If this had been all that my daughter had said that morning, it would have been enough for me to feel all the feels. But she didn’t stop there.
“Mommy, I love you,” June exclaimed. “You’re a great mommy. You make the greatest dinners. I love your body. I love your hair. I love your clothes. I love our house. I love you mommy. You’re the greatest mommy!”
This is, word for word, the incredible pep-talk my daughter gave to her weary mom.
As you can imagine, I immediately turned into a giant ass puddle of emotion as I processed her speech. I looked at her through the mirror, tears pouring out of my eye holes, and said, “Junie, thank you. I’m going to hold onto these words all day like a kiss on my cheek. I was feeling really messy and tired, and you just helped me feel so much better.” I made sure not to leave my daughter hanging, so we spent the next ten minutes in the car complimenting each other. It was a full-blown love fest that I won’t ever forget. It also shifted my parenting perspective this year, and I needed that more than anything.

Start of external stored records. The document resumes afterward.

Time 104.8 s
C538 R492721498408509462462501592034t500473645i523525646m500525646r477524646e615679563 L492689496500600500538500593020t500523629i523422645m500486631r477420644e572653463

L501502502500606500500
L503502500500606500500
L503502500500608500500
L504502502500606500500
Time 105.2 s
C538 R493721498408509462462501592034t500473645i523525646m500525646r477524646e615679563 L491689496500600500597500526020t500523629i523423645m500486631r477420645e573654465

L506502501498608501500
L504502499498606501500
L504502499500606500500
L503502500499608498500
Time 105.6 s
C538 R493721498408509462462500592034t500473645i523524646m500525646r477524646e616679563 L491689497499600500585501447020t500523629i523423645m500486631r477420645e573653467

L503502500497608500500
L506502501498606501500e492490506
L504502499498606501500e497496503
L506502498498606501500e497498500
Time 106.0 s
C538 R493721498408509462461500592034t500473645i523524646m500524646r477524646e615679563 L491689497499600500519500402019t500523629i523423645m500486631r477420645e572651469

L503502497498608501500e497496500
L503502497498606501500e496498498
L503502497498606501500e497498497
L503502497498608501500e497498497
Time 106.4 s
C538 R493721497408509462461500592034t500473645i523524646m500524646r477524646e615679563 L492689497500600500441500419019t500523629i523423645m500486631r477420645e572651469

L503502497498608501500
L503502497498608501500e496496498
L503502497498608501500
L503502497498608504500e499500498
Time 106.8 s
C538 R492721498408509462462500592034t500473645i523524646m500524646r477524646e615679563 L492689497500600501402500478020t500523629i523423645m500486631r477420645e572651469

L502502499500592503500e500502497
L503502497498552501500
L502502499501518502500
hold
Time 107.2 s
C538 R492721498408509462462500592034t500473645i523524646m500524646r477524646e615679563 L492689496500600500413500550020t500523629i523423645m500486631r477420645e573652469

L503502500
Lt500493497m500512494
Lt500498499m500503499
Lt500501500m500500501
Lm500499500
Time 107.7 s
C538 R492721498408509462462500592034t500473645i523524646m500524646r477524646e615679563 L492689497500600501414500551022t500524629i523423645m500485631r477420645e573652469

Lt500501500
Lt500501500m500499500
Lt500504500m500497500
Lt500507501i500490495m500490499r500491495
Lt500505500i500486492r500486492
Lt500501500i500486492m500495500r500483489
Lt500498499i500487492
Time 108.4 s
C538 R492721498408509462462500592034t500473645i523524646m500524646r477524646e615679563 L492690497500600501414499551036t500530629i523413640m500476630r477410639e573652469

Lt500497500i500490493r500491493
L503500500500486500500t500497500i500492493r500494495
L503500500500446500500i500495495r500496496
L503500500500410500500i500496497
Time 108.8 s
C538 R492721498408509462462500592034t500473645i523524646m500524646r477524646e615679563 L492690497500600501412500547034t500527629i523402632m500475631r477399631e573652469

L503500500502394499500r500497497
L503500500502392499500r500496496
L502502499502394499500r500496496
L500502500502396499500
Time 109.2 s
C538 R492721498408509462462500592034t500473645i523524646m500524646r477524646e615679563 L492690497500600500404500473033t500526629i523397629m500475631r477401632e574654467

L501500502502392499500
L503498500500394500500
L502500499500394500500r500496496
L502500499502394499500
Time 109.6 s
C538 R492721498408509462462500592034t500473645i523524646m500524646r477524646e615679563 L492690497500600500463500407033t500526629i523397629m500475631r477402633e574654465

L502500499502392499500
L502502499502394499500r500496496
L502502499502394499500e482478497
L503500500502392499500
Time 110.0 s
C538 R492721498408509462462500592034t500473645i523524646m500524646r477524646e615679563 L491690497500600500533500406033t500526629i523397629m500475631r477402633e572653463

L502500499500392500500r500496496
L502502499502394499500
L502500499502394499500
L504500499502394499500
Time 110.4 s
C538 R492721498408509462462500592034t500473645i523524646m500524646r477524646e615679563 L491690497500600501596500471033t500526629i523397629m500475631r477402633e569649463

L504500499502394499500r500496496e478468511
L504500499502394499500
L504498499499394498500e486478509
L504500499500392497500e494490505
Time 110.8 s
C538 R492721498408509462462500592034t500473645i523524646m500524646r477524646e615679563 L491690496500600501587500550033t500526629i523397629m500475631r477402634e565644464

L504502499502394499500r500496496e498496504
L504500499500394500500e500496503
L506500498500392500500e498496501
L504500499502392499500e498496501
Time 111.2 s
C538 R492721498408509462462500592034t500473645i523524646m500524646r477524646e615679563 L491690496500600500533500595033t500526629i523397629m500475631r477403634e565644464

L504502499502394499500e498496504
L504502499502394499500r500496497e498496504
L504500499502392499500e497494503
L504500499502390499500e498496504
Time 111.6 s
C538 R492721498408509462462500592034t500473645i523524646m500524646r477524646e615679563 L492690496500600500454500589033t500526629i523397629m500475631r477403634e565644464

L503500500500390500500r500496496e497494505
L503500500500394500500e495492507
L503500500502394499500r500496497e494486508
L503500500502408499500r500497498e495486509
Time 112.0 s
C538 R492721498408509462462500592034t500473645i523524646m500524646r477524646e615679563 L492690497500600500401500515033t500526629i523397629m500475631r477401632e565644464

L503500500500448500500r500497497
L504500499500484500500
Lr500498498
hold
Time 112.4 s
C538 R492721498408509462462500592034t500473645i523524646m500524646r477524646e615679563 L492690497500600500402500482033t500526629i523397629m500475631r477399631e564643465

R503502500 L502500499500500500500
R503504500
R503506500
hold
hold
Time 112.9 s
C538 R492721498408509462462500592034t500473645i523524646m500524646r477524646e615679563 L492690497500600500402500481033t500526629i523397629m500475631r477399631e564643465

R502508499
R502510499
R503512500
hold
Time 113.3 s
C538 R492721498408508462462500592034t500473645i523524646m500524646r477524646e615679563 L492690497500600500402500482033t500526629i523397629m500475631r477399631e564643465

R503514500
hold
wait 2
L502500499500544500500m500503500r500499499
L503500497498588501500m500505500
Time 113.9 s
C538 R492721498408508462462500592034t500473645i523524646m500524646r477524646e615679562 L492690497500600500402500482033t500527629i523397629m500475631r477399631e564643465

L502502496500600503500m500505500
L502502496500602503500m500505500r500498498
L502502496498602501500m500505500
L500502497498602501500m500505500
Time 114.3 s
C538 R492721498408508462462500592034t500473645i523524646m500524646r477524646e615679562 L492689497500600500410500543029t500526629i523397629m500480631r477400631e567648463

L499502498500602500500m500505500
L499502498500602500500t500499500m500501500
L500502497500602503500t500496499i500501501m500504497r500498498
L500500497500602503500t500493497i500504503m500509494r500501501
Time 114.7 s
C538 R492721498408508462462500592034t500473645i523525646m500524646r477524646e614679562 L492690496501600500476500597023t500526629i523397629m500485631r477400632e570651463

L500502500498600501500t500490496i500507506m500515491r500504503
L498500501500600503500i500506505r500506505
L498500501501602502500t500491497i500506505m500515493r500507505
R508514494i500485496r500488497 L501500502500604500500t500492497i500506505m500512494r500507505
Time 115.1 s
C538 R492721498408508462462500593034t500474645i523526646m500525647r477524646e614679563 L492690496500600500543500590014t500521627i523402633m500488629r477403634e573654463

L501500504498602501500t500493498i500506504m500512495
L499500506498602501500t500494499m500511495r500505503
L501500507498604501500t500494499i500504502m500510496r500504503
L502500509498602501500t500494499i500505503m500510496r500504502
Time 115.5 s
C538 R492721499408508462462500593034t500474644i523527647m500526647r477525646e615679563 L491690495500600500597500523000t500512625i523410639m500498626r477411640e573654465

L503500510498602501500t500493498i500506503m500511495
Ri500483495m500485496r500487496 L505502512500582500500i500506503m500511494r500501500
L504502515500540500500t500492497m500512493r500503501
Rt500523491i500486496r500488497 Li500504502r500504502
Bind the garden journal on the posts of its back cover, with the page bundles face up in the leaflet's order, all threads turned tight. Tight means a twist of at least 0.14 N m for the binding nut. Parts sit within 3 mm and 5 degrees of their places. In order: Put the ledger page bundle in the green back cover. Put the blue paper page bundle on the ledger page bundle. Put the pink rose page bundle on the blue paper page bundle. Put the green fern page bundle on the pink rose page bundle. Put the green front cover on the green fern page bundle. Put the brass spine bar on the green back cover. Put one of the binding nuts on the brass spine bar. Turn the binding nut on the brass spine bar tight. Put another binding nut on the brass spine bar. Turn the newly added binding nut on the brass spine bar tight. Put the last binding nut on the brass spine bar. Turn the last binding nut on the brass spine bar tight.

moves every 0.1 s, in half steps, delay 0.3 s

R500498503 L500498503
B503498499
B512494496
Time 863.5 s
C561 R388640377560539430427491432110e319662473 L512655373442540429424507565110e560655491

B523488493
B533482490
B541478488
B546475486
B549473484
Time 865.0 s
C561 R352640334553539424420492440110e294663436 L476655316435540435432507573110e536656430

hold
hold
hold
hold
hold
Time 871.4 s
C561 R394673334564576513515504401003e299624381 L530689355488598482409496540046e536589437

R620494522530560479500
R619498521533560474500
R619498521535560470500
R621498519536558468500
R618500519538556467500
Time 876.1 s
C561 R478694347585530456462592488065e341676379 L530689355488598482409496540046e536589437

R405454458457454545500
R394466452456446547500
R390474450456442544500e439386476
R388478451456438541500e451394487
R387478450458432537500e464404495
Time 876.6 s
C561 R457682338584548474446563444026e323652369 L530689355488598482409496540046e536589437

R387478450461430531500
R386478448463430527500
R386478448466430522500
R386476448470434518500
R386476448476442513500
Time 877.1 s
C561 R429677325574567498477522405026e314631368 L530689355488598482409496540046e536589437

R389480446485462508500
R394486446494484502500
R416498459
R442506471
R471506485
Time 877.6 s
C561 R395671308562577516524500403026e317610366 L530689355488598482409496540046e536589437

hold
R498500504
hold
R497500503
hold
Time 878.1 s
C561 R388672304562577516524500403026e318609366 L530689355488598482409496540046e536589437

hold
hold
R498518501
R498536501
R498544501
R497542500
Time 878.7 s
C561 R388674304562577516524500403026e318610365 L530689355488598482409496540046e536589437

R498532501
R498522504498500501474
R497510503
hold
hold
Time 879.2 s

Every single time I think the house is too damn dirty, my kids are happily playing in it. When I make them pasta for the zillionth time, they gobble up their simple dinner with delight. My daughter doesn’t give a fuck if my hair looks like a bird’s nest or if I haven’t showered in a few days. She just sees a mom she deeply loves looking back at her. Not only was I worn down to the bone that morning, I was also existing in the fat body I’ve been learning to embrace ever since I initially gained a bunch of weight in motherhood. To have my little girl sitting there in awe of that body on one random weekday morning gave me some undeniable proof. The self-love I’ve been vulnerably modeling for my kids since they were born is working, no matter how messy my moments are or how nonlinear my healing seems.
Parents, I hope you’ll remember at this chaotic time to give yourself way more credit than you think you deserve. I know you’re probably screwing stuff up just like I am, but you’re also getting a lot of it right too. Remember that when you think everything seems lost, your children are loving parts of you that us adults often forget to care about. And now more than ever, we need these reminders as we navigate these choppy parenting waters. No one explained to any of us how to raise kids during a pandemic. This shit is hard, I know. But we can do hard things.